4A Dahir is an Arabic word which means the Moroccan King’s decree.

5Refer to the Official Gazette of November 27 page 1909.

6Apartments or buildings are distributed by size and location, and they can be sold profitably by the shareholders ( Carswell , 2012).

7Is an old Amazigh (Zayan) city in Morocco, which is always remembered by its historic leader Mouha Ou Hammou Zayani, the Atlas lion in the guerrilla battles against the French colonization in the mountains of Zayan (Marou, Azelmad, Hanzaz, & Bouzidi, 2019).

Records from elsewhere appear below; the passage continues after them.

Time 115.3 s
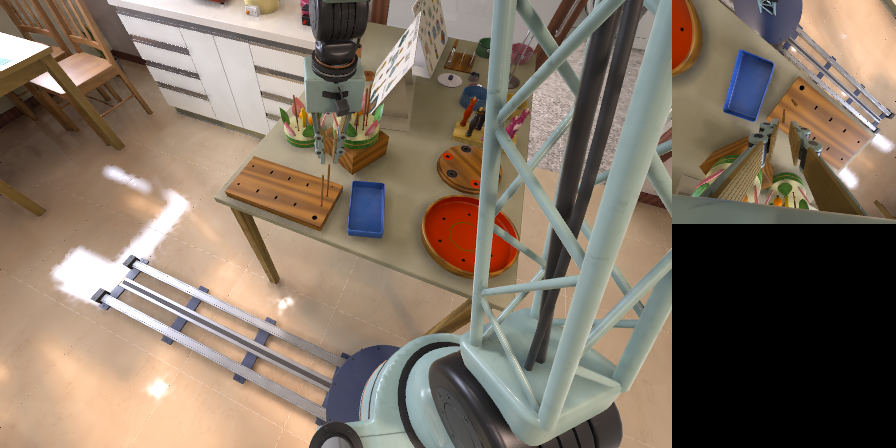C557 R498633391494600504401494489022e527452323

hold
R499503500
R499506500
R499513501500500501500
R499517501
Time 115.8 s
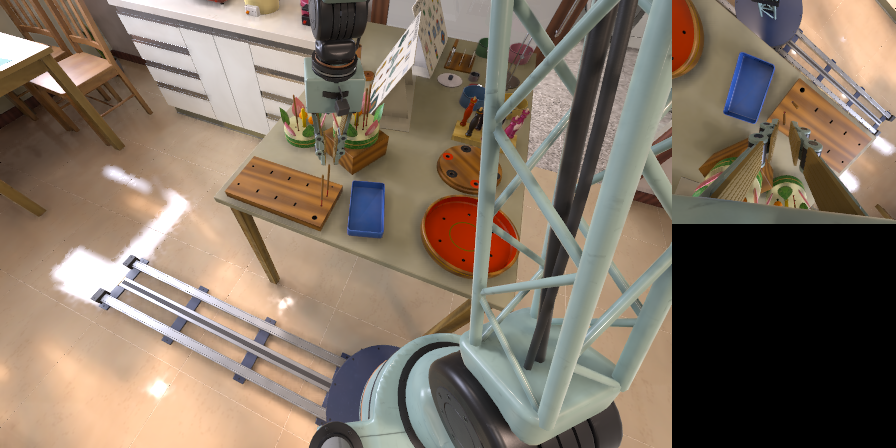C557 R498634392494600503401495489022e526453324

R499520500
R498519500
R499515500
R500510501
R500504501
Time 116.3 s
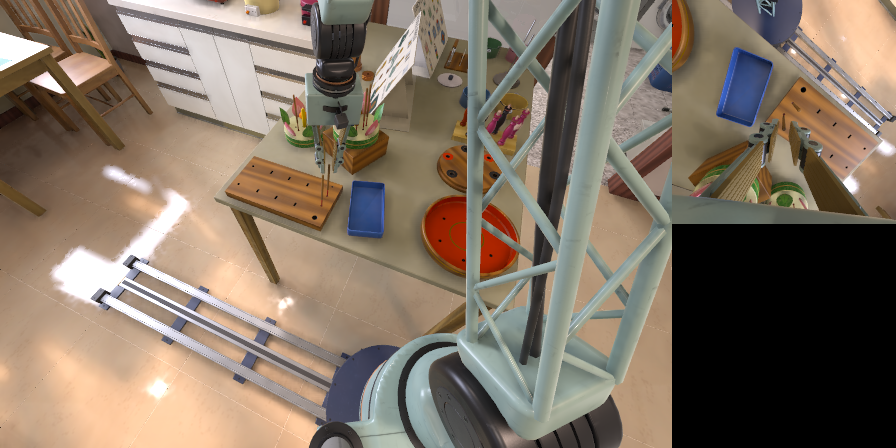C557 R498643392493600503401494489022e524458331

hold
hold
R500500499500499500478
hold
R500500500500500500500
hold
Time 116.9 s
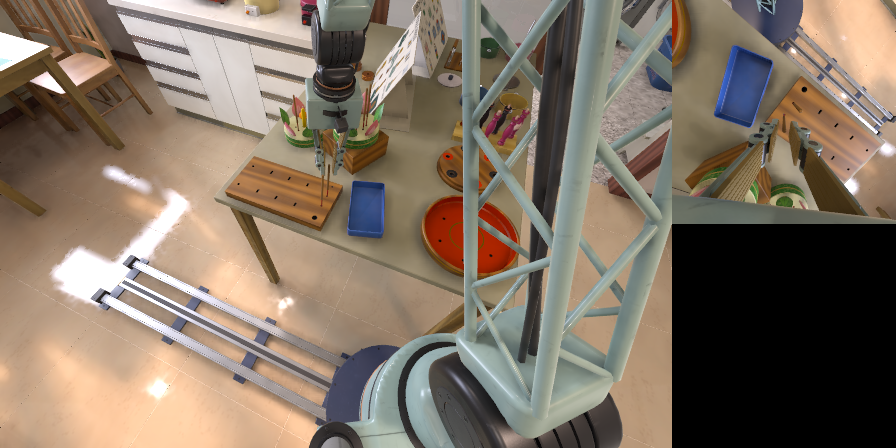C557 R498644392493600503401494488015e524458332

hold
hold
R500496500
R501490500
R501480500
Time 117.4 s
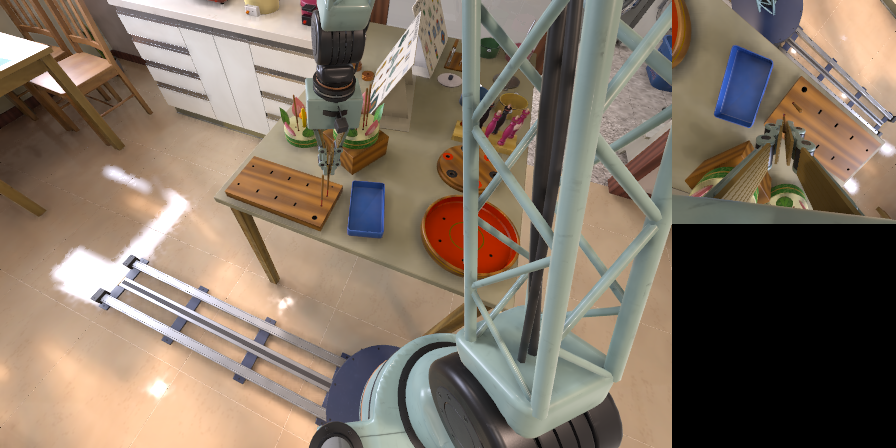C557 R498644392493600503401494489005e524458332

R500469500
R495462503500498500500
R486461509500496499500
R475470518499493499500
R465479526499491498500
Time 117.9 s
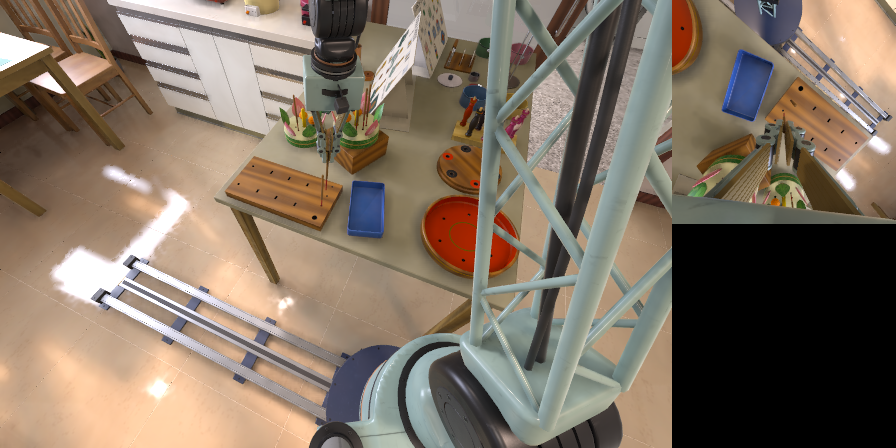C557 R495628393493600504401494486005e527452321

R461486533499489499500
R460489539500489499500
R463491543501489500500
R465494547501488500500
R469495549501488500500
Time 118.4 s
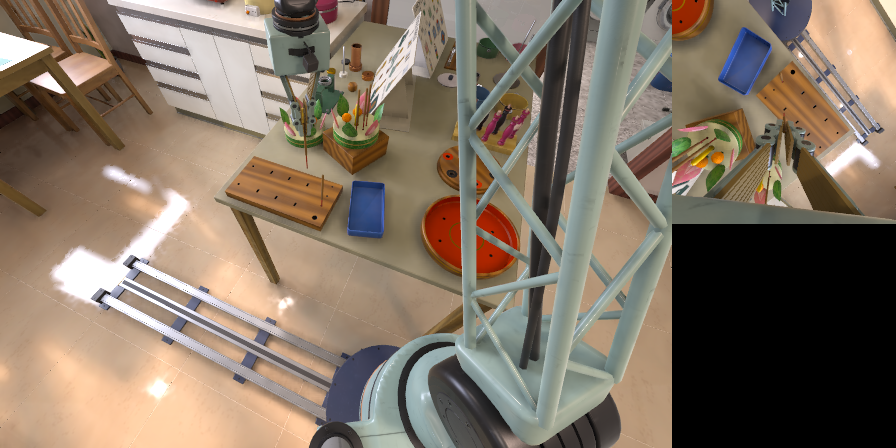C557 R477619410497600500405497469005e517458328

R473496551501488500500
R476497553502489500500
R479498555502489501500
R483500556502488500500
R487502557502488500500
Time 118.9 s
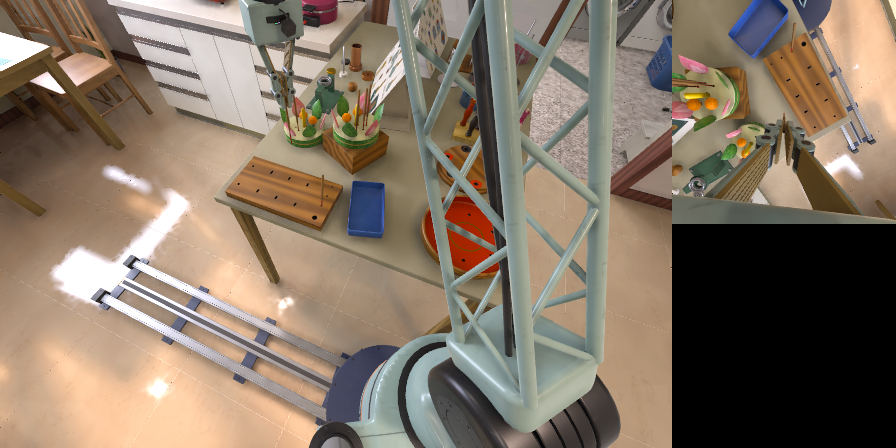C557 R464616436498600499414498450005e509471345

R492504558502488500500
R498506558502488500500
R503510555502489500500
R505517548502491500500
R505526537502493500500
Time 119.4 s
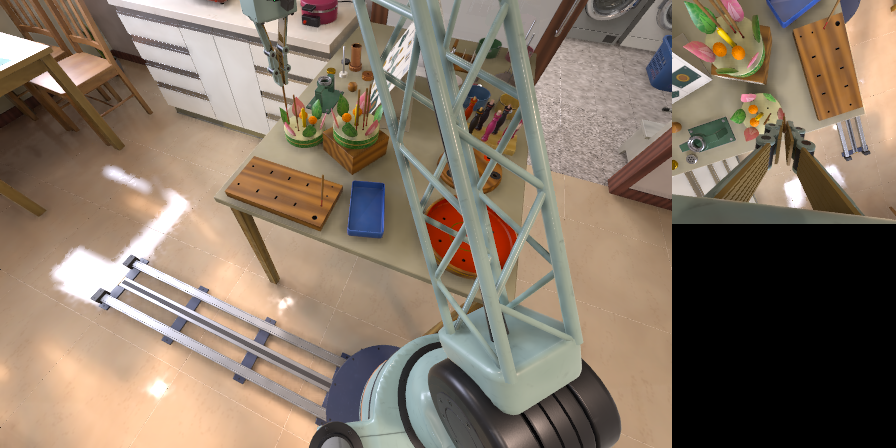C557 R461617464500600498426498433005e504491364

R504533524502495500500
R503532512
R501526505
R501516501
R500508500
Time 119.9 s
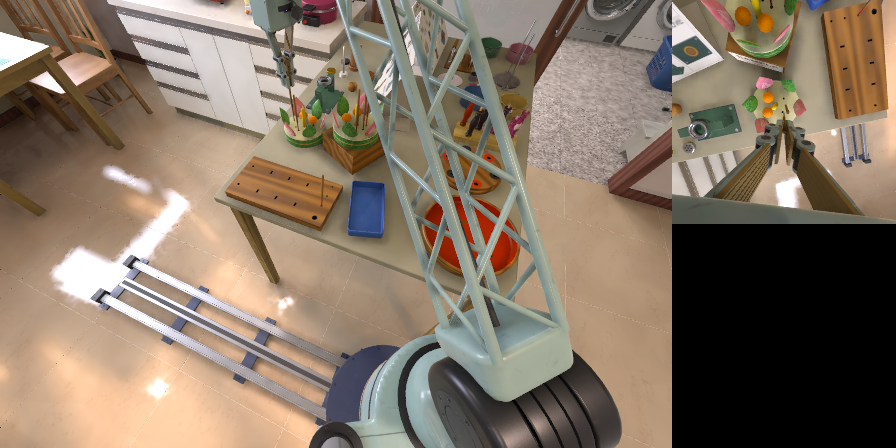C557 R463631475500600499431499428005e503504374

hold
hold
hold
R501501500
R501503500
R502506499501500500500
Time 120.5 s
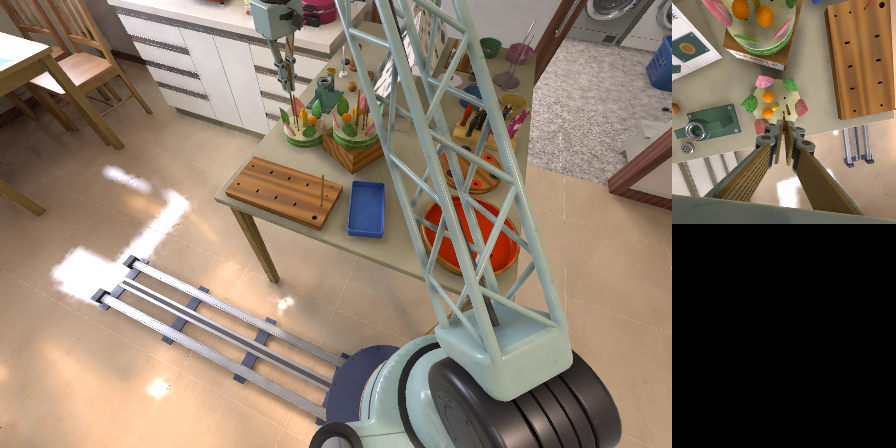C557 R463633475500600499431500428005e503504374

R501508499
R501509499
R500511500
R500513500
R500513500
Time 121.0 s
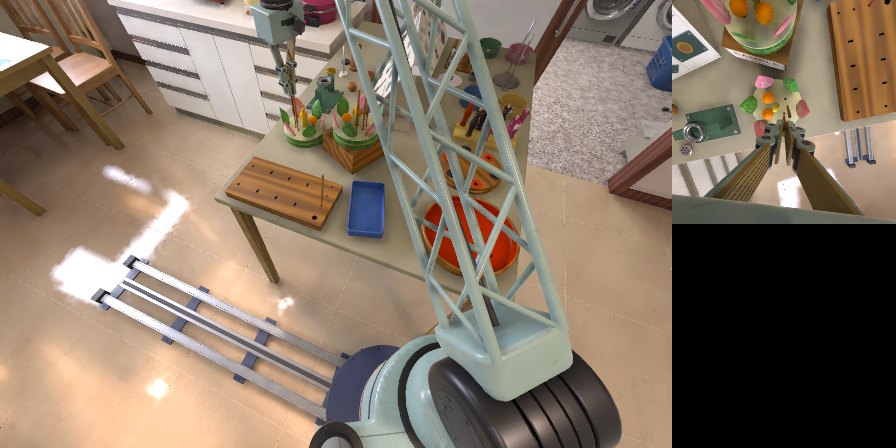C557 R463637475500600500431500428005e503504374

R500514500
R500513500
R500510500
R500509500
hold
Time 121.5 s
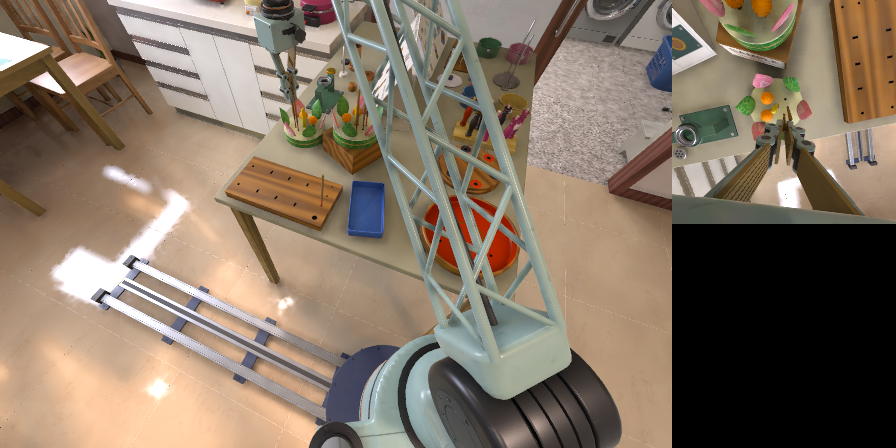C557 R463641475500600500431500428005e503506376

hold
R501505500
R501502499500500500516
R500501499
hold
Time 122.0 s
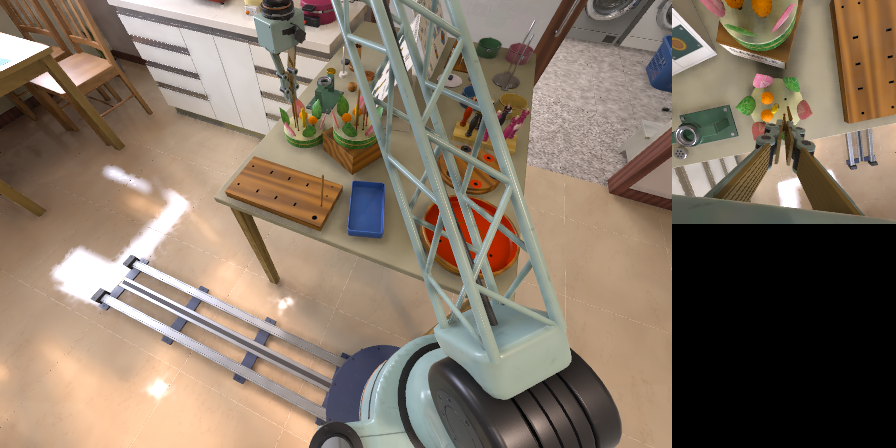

8Which means Valeur Immobilière Totale in French, or with low total real estate value (LRV) in English. It is a product of social housing which covers the area of 50 to 60 m2, this type of social housing is prohibited to exceed the price of 140,000 Dirhams all over the country. It is launched by the Ministry of Housing, Urbanism and Urban Policy, in 2008, to best meet the housing demands of middle class citizens, with the endeavors of the state to improve the living conditions of disadvantaged population.

9Land in an area suitable for building.

10Changed every decade (10 years) in Morocco, It is the hot-key for the coming procedures and documentation for construction.

11A public sector agency in charge of big and small construction projects validation.

Conflicts of Interest

The authors declare no conflicts of interest.